Shayla Marshall (b. 1999, Miami, FL) is a contemporary mixed-media artist now based in between Miami and London, whose work uses world-building techniques to imagine new histories and futures, ones not prewritten for her. Raised in Miami’s culturally rich and predominantly Black neighborhoods, her upbringing informs a celebration of identity and place. At 18 she moved to California, where living outside the familiarity of home exposed her to the broader complexities of being Black in environments not always safe or affirming. Now a full-time artist, Marshall holds her MA in Contemporary Art Practice from the Royal College of Art, the world’s leading university for art & design according to the latest rankings. Her practice pulls disparate moments in time into layered, immersive worlds where storytelling is the foundation, inviting viewers to dwell in the flamboyance and depth of narratives often overlooked. Her work has been shown in institutions such as the Saatchi Gallery (London) and Greenspace Miami (2025). She has completed multiple residencies including at the Bakehouse Art Complex in Miami, and is a recipient of the Miami‑Dade County Artist Grant.  

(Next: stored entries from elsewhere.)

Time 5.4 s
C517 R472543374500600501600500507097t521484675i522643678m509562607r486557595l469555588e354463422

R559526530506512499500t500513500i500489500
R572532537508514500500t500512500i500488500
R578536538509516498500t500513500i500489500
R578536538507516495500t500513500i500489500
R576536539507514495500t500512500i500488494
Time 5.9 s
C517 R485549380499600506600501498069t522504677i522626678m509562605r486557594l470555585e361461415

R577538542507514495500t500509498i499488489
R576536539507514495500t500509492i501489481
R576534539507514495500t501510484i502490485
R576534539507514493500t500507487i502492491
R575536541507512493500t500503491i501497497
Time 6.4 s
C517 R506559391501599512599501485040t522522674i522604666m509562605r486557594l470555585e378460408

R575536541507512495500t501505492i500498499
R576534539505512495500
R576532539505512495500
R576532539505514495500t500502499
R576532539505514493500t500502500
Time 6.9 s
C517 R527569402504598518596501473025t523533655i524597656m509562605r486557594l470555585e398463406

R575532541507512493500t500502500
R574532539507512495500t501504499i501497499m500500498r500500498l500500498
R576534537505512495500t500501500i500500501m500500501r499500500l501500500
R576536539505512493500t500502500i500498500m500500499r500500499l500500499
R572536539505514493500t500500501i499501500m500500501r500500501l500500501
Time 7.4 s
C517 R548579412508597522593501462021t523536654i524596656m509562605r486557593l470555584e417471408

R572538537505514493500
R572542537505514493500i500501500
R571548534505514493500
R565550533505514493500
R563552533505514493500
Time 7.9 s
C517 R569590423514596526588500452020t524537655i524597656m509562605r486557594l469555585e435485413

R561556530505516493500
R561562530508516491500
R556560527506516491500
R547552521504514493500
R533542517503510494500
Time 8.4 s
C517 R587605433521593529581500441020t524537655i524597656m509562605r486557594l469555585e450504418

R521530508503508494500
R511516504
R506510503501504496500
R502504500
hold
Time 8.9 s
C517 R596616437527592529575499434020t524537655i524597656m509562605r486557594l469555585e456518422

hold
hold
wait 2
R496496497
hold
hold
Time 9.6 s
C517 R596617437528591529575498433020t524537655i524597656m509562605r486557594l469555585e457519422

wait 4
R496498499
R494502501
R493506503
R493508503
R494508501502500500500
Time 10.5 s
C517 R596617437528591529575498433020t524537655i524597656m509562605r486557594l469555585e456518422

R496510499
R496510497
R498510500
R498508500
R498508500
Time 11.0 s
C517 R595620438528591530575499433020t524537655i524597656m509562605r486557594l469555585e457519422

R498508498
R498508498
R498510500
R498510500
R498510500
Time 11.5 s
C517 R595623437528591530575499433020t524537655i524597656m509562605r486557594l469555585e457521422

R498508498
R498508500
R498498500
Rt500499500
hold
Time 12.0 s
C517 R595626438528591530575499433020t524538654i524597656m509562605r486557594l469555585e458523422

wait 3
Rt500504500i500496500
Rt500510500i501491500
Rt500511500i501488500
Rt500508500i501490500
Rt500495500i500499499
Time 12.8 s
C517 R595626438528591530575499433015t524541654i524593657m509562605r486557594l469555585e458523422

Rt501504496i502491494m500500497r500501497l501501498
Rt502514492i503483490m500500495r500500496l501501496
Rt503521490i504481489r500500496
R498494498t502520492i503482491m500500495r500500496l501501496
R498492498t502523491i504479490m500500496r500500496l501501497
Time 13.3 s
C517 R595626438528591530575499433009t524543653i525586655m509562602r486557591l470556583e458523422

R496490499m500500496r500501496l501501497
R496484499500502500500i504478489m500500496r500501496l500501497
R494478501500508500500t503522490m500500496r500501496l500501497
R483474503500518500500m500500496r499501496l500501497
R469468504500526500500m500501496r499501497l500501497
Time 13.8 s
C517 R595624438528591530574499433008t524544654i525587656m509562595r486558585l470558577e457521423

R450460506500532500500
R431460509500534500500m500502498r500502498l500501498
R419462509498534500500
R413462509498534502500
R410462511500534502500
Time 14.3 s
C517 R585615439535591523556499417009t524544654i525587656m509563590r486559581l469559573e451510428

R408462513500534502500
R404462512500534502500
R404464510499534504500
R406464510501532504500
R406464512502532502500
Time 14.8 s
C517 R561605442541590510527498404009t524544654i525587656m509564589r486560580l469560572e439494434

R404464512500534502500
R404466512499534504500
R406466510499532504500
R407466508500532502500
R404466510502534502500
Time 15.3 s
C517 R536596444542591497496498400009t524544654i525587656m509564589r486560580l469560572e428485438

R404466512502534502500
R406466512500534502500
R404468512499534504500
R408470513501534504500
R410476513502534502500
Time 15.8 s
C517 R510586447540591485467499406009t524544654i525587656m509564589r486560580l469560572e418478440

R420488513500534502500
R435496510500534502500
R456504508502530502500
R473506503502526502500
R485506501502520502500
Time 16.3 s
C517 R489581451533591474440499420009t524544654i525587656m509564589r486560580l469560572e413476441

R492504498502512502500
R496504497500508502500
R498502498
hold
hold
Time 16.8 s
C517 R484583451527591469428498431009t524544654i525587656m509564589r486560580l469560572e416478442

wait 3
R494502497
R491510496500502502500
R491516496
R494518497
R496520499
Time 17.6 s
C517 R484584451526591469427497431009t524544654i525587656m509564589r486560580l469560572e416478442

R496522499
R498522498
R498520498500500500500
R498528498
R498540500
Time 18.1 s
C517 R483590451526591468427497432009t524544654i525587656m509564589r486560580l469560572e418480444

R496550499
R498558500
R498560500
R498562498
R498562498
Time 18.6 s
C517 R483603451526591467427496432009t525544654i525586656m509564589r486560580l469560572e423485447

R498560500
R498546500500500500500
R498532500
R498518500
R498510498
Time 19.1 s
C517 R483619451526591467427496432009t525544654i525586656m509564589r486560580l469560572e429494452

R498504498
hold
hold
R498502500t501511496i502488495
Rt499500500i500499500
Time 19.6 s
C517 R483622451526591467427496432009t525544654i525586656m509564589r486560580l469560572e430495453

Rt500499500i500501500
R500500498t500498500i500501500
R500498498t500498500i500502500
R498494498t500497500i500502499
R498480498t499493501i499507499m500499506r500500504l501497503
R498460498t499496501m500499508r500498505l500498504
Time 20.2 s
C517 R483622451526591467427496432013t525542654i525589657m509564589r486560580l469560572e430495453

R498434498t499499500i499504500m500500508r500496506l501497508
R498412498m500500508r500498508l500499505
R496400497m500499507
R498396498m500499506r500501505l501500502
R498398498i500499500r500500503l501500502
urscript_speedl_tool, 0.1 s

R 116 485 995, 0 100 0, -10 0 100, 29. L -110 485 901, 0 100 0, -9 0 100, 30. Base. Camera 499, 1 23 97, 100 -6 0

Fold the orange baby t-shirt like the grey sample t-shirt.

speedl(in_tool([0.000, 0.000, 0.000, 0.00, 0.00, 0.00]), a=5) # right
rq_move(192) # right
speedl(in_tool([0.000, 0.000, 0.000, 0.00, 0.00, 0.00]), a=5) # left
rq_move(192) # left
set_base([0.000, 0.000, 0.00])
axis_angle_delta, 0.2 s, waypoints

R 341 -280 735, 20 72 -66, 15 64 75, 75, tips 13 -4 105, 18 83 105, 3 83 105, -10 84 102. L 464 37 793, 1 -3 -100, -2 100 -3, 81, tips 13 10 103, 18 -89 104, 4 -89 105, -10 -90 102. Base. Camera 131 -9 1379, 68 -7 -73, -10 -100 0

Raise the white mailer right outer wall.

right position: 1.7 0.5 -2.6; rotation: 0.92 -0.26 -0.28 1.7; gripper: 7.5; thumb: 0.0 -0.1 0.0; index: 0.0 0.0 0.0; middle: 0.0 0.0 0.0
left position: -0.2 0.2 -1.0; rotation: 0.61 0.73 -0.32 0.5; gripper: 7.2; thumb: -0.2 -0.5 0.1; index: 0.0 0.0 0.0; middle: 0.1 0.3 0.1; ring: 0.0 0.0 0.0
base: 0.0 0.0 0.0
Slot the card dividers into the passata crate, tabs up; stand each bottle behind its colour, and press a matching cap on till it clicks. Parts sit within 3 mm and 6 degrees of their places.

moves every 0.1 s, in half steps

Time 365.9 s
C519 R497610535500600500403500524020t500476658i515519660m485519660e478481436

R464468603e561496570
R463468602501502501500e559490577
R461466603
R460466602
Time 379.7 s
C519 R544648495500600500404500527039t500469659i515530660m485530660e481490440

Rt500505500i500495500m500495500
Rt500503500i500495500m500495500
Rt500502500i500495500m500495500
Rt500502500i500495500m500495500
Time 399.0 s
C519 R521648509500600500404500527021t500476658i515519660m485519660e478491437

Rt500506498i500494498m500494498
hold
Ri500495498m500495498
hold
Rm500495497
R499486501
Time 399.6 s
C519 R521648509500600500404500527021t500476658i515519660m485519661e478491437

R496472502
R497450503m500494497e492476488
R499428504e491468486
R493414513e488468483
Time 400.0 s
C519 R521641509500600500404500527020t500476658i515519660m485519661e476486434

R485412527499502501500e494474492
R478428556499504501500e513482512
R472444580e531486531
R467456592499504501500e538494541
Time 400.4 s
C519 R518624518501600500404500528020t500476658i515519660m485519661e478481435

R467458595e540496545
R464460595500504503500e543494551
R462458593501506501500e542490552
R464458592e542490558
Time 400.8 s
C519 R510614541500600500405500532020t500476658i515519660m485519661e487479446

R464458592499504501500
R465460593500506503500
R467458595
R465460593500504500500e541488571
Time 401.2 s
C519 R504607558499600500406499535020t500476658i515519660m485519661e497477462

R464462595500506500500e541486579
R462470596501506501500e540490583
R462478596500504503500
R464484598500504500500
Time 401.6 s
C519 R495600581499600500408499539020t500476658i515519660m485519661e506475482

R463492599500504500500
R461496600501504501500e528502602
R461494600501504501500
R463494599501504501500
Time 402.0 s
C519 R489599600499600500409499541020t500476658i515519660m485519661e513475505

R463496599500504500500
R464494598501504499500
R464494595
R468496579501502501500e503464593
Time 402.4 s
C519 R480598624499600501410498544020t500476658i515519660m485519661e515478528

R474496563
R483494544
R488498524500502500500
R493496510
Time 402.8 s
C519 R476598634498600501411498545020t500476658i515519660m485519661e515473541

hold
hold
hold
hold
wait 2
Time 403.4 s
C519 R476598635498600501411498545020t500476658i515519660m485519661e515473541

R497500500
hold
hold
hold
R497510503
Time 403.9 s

Pathways 2026: The Carlos Malamud Prize

This collaborative partnership between the Rollins Museum of Art and the UCF Art Gallery at the University of Central Florida is juried by an external panel of three professionals from various areas of the art world. Works by the finalists are shown at both venues, creating opportunities for engagement with two of the area’s major academic constituencies and their surrounding communities.